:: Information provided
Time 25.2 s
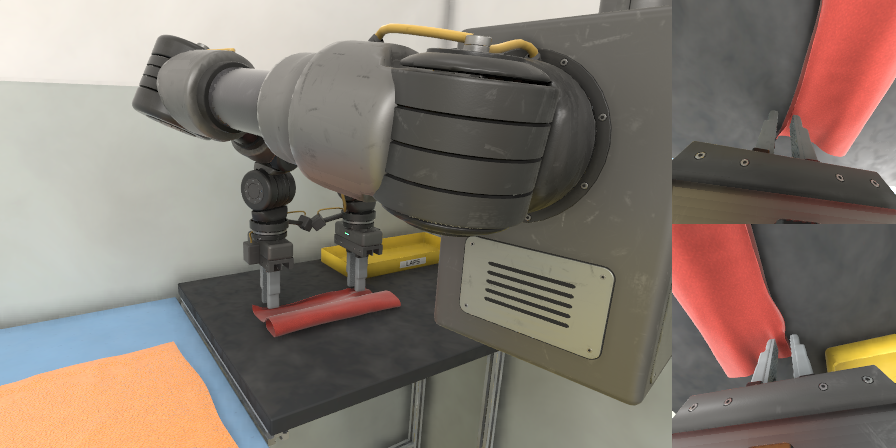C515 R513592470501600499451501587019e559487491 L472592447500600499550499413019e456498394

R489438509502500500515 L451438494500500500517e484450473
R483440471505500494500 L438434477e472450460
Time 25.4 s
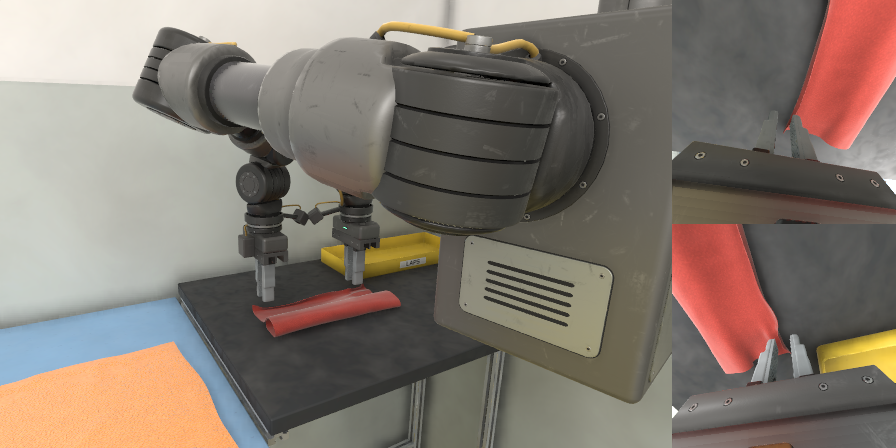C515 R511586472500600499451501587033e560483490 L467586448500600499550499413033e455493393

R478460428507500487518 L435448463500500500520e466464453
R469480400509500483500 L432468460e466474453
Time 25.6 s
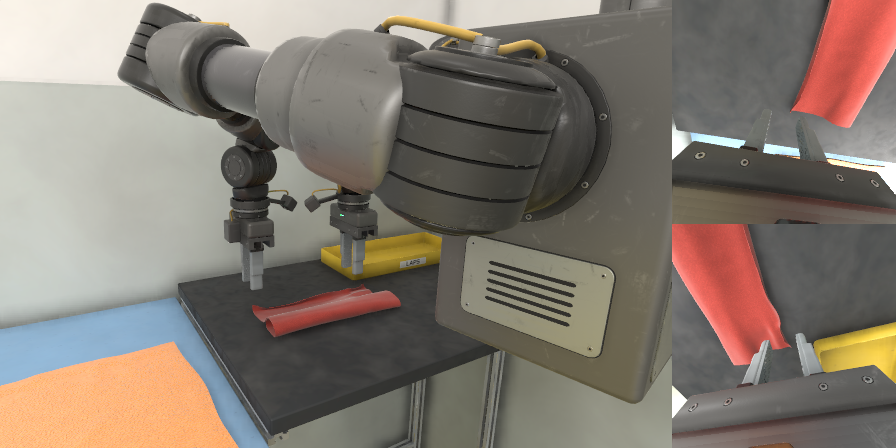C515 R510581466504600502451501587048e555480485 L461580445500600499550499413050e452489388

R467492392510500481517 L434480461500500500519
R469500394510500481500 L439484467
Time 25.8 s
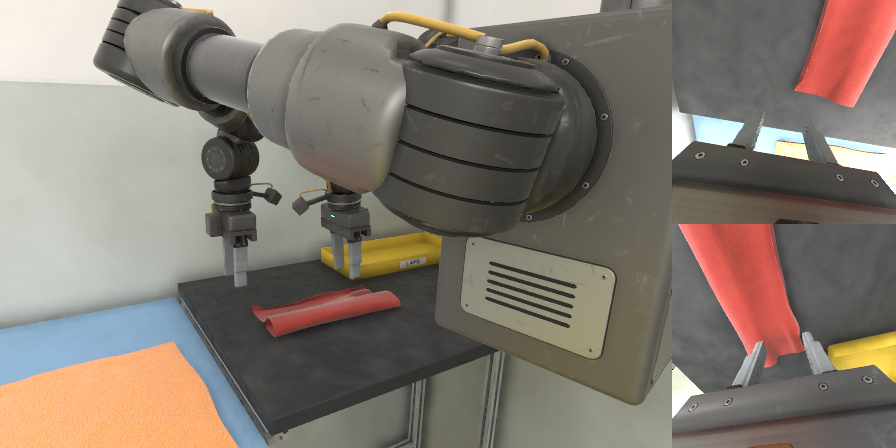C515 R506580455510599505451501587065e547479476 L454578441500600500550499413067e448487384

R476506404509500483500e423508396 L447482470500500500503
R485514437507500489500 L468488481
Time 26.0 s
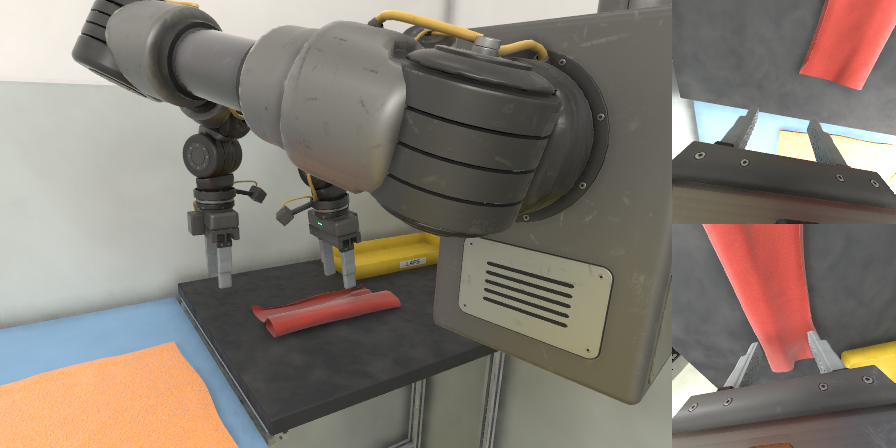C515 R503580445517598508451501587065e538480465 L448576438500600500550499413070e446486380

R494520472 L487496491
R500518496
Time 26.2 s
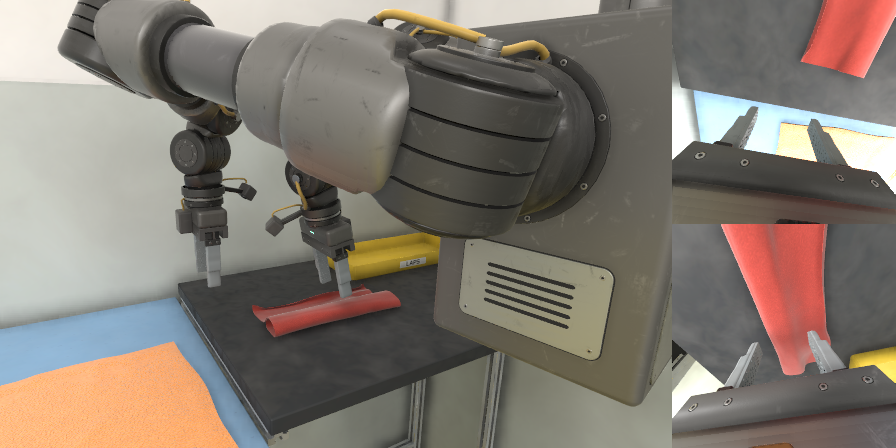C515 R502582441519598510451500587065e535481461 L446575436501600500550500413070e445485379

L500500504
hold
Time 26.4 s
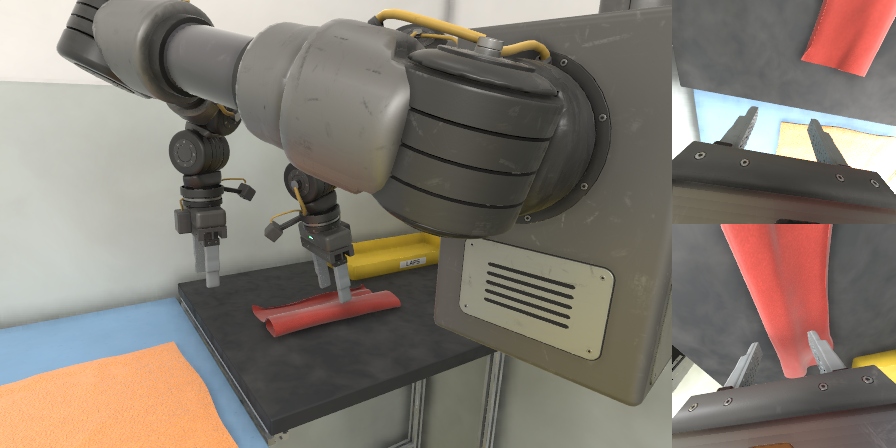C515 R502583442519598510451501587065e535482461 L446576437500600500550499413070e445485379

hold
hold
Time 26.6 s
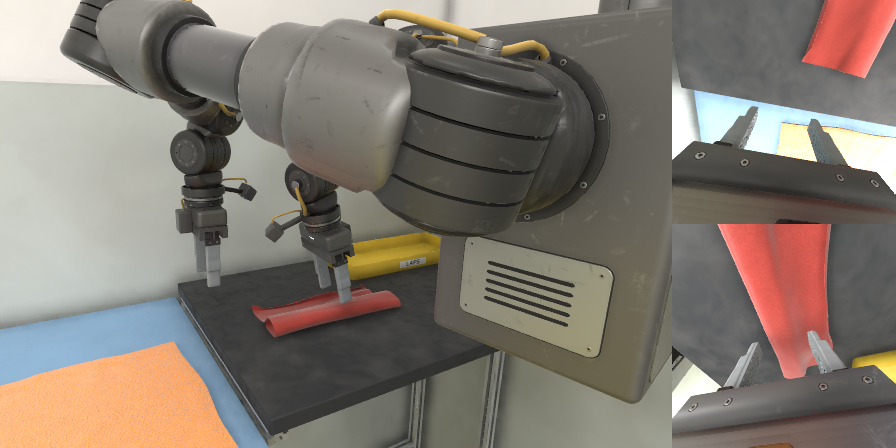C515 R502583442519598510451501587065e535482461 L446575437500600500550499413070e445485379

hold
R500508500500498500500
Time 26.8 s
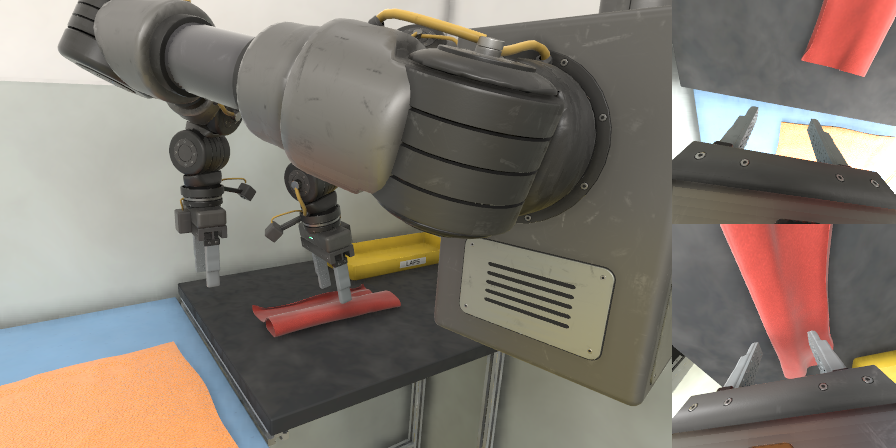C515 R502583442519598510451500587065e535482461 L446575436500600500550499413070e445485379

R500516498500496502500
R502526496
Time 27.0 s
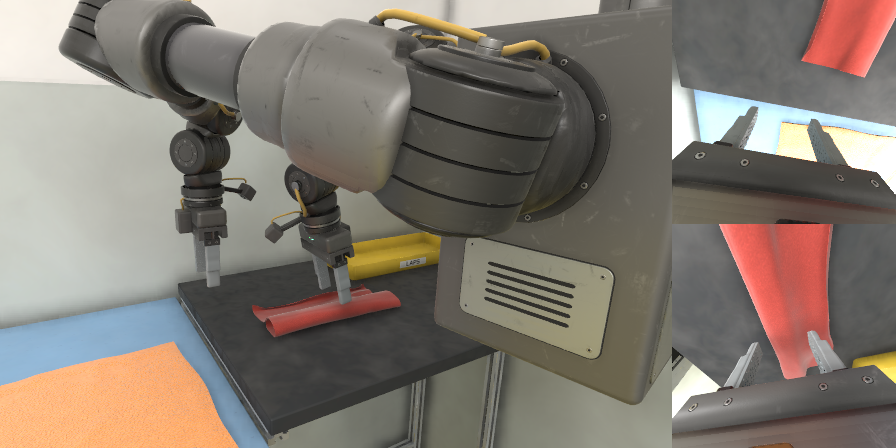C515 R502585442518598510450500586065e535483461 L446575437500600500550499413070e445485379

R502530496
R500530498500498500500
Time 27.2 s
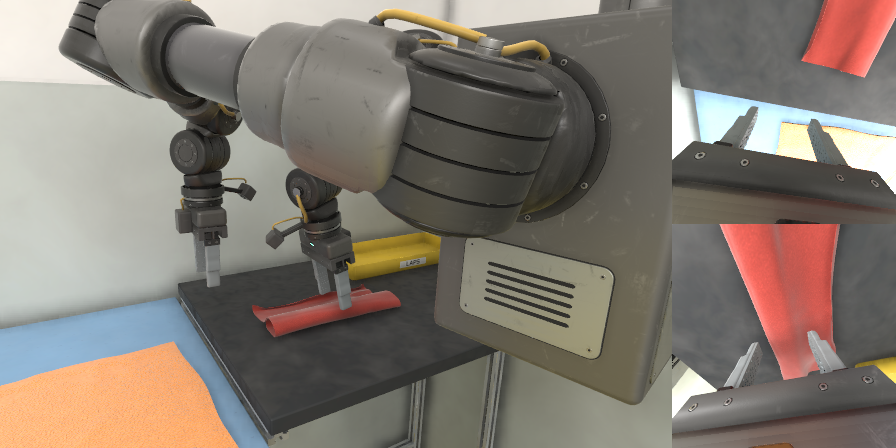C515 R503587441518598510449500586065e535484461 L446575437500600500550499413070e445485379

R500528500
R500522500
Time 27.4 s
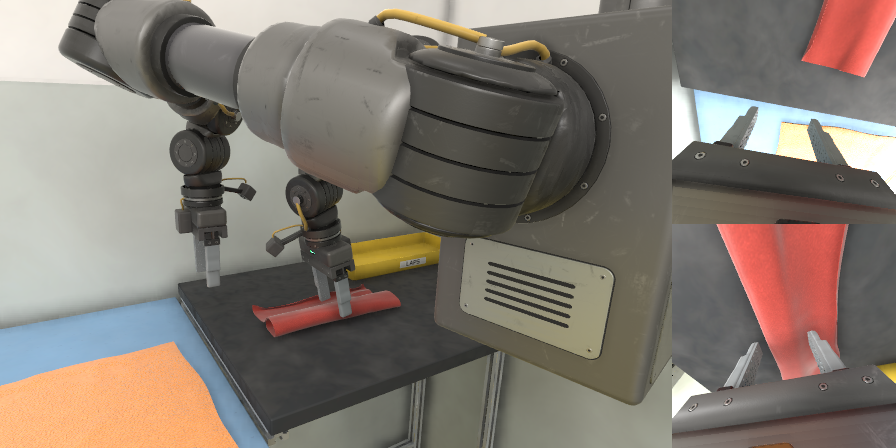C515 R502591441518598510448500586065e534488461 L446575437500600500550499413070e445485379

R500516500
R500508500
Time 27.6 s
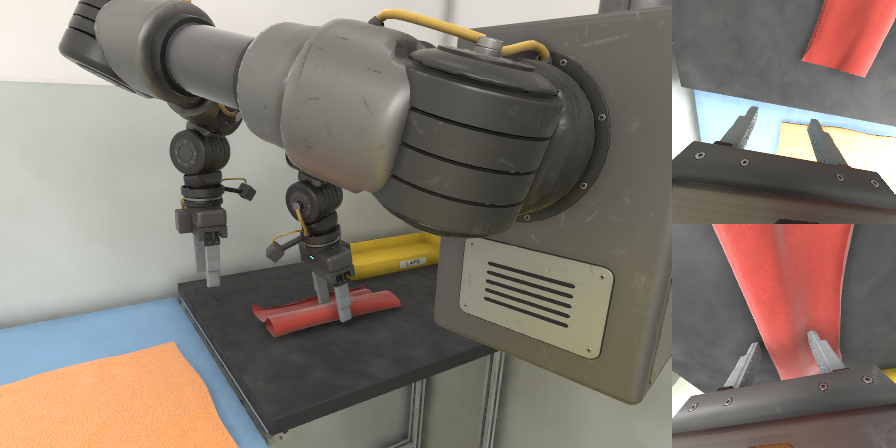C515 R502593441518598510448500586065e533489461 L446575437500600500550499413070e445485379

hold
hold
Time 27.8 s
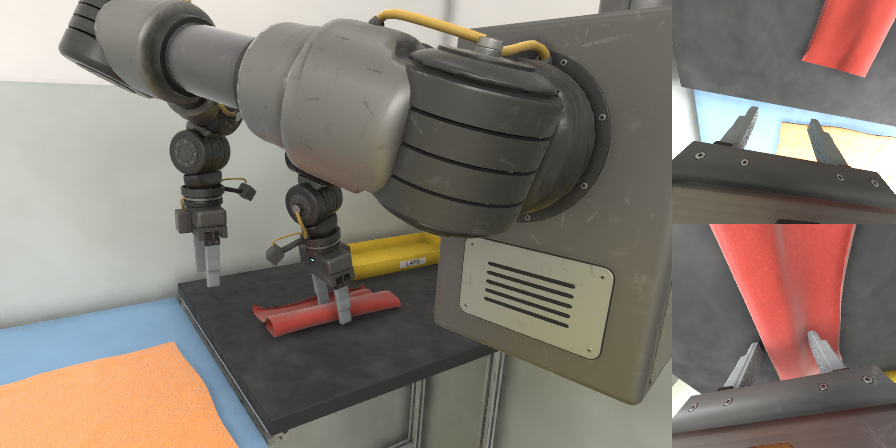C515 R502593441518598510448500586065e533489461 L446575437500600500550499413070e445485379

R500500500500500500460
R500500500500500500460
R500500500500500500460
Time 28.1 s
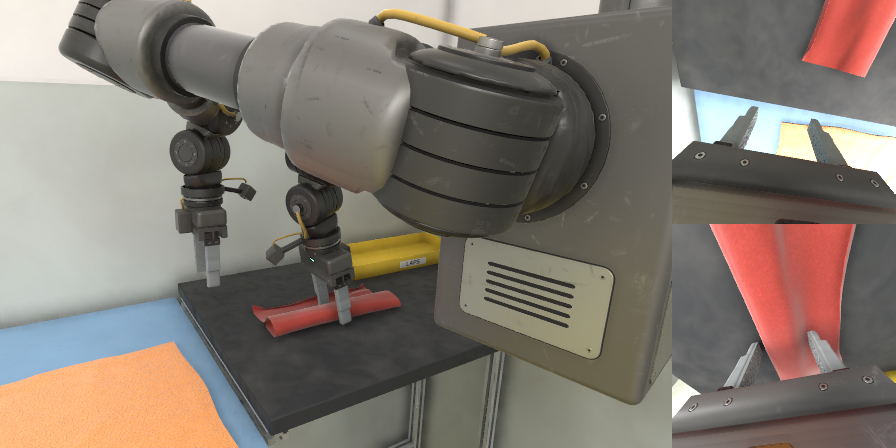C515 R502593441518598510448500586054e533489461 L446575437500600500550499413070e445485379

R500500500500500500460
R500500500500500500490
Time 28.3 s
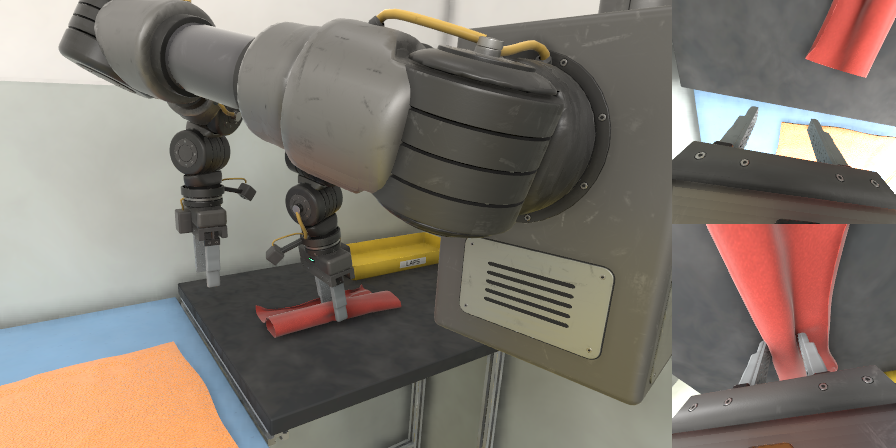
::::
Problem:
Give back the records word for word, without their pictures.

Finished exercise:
Time 25.2 s
C515 R513592470501600499451501587019e559487491 L472592447500600499550499413019e456498394

R489438509502500500515 L451438494500500500517e484450473
R483440471505500494500 L438434477e472450460
Time 25.4 s
C515 R511586472500600499451501587033e560483490 L467586448500600499550499413033e455493393

R478460428507500487518 L435448463500500500520e466464453
R469480400509500483500 L432468460e466474453
Time 25.6 s
C515 R510581466504600502451501587048e555480485 L461580445500600499550499413050e452489388

R467492392510500481517 L434480461500500500519
R469500394510500481500 L439484467
Time 25.8 s
C515 R506580455510599505451501587065e547479476 L454578441500600500550499413067e448487384

R476506404509500483500e423508396 L447482470500500500503
R485514437507500489500 L468488481
Time 26.0 s
C515 R503580445517598508451501587065e538480465 L448576438500600500550499413070e446486380

R494520472 L487496491
R500518496
Time 26.2 s
C515 R502582441519598510451500587065e535481461 L446575436501600500550500413070e445485379

L500500504
hold
Time 26.4 s
C515 R502583442519598510451501587065e535482461 L446576437500600500550499413070e445485379

hold
hold
Time 26.6 s
C515 R502583442519598510451501587065e535482461 L446575437500600500550499413070e445485379

hold
R500508500500498500500
Time 26.8 s
C515 R502583442519598510451500587065e535482461 L446575436500600500550499413070e445485379

R500516498500496502500
R502526496
Time 27.0 s
C515 R502585442518598510450500586065e535483461 L446575437500600500550499413070e445485379

R502530496
R500530498500498500500
Time 27.2 s
C515 R503587441518598510449500586065e535484461 L446575437500600500550499413070e445485379

R500528500
R500522500
Time 27.4 s
C515 R502591441518598510448500586065e534488461 L446575437500600500550499413070e445485379

R500516500
R500508500
Time 27.6 s
C515 R502593441518598510448500586065e533489461 L446575437500600500550499413070e445485379

hold
hold
Time 27.8 s
C515 R502593441518598510448500586065e533489461 L446575437500600500550499413070e445485379

R500500500500500500460
R500500500500500500460
R500500500500500500460
Time 28.1 s
C515 R502593441518598510448500586054e533489461 L446575437500600500550499413070e445485379

R500500500500500500460
R500500500500500500490
Time 28.3 s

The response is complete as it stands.